Evaluation, Selection, and Deep Adaptation of General-Purpose Large Models for Power Industry Applications

Shi, Ke; Niu, Jing; Qiao, Weixiang; Jin, Jiwei; Zhang, Xing

doi:10.65102/is20261026

Research article

Ingegneria Sismica

Volume 43 Issue 2
Pages: 1
-20

Evaluation, Selection, and Deep Adaptation of General-Purpose Large Models for Power Industry Applications

Author(s): ^¹, ^¹, ^¹, ^², ^²

¹Power Dispatching Control Center of Guizhou Power Grid Co., Ltd., GuiZhou, China

²Power Dispatching Control Center of Zunyi Power Supply Bureau of Guizhou Power Grid Co., Ltd., GuiZhou, China

Published: 30/04/2026

Cite

Shi, Ke. et al “Evaluation, Selection, and Deep Adaptation of General-Purpose Large Models for Power Industry Applications.” Ingegneria Sismica Volume 43 Issue 2: 1-20, doi:10.65102/is20261026.

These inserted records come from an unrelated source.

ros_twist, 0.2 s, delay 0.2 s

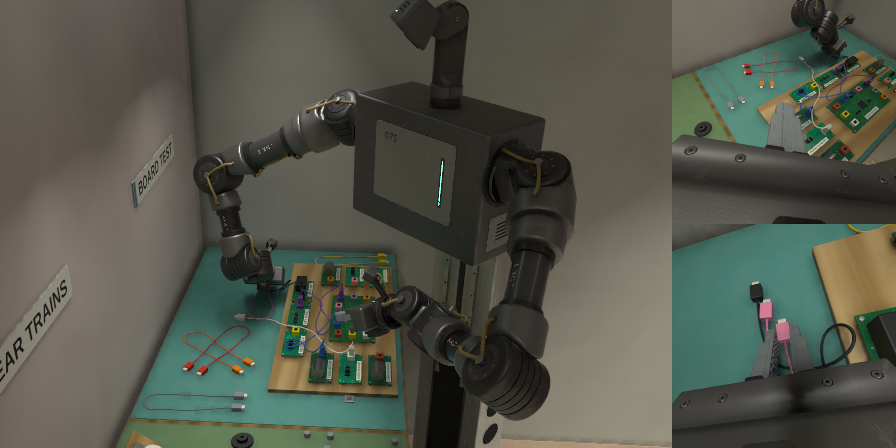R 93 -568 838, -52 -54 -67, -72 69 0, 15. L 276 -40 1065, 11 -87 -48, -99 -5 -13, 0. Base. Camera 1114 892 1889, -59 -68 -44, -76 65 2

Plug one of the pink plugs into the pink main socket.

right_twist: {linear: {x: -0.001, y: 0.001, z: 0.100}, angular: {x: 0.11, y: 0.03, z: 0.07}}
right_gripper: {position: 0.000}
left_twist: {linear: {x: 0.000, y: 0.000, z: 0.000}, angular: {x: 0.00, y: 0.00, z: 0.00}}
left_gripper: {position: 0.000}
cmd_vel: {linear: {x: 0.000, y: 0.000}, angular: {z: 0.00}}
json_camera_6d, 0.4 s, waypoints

https://doi.org/10.65102/is20261026

Abstract

Building a practical research model for evaluating, selecting, and adapting general-purpose large models in the two energy application scenarios of substations’ intelligent inspection and transmission corridors visualisation. The benchmark includes 18,642 retained multimodal evidence records that include: visible images; thermal frames; OCR string; equipment metadata; corridor attribute; rule clause; and historical ticket text. Anonymised six models were evaluated at set data divisions, prompts templates, inference upper limit and scoring script. Targeted power service judgment: Object localisation, risk inference, rule-based evidence, unsupervised alarm control, and robustness to field perturbations.Based on a weighted-score screen of the candidates, an adaptive selection result of the selected model included retrieval evidence, LoRA tuning, visual-grounding calibration, and safety verifier. Adapted Power-GM obtained the best comprehensive scores of 89.0%, 86.0%, 87.0%, 88.0% and 84.0%, respectively, for visual anchoring, risk judgement, rule obedience, hallucination suppression, and robustness. Eight of the selected tasks surpassed the most powerful open multimodal baseline by 9.9%.-20.3 percentage points and the closed multimodal baseline by 3.3-8.5 percentage points. The best response-surface area is LoRA ranking 48 and retrieval top-k 6, which still has a power-biz score of around 89.0% inside the latency bound. Ablation demonstrated that retrieval enhanced rule adherence, LoRA strengthened task reasoning, grounding calibration reduced object-Region misalignment, and the safety verifier decreased hallucinated risk assertions. This study is confined to the two tested scenes, with fixed model labels, task definitions, scoring scripts, test record retention policies, and only included the evidence types from the benchmark collection.8.5 percentage points. The best response-surface region was LoRA rank 48 with retrieval top-k 6, where the Power-Biz score remained near 89.0% within the latency target. Ablation showed that retrieval improved rule compliance, LoRA strengthened task reasoning, grounding calibration reduced object-region mismatch, and the safety verifier reduced hallucinated risk statements. The conclusion is limited to the two tested scenes, fixed model labels, fixed task definitions, fixed scoring scripts, retained test records, and the evidence types in the benchmark corpus.

Keywords
Large power grid model; Empirical verification; Model choice; Deep adaptation; Substation intelligent inspection; Transmission corridor visualisation.